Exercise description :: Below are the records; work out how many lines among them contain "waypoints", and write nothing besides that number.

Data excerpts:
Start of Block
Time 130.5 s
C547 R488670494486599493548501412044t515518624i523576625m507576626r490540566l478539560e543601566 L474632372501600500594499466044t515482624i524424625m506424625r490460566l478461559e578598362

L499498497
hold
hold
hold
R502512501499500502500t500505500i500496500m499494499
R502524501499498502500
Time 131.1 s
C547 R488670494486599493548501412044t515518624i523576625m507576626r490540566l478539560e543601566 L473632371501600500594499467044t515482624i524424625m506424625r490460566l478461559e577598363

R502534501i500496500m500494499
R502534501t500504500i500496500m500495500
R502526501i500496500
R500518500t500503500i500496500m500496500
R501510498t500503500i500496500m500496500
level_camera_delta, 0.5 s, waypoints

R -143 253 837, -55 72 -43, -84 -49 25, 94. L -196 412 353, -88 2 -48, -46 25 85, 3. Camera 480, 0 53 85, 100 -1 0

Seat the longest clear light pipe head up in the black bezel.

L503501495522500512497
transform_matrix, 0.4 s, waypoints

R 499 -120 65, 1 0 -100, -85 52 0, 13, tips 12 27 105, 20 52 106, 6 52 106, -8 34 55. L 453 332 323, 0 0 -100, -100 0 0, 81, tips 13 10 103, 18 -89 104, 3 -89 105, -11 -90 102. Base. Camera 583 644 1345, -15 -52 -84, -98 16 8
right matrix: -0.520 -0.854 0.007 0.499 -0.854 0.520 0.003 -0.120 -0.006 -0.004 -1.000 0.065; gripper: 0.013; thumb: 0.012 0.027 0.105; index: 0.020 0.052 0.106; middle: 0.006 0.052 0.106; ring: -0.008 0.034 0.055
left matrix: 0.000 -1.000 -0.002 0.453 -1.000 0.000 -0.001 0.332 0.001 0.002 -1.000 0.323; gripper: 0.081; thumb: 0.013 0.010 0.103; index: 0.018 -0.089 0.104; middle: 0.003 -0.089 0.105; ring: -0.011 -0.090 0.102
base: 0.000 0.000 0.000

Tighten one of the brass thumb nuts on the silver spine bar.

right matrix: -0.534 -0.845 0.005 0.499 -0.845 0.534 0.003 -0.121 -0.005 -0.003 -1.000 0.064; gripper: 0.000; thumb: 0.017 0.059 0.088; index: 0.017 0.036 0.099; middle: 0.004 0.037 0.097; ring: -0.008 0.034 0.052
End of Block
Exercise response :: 2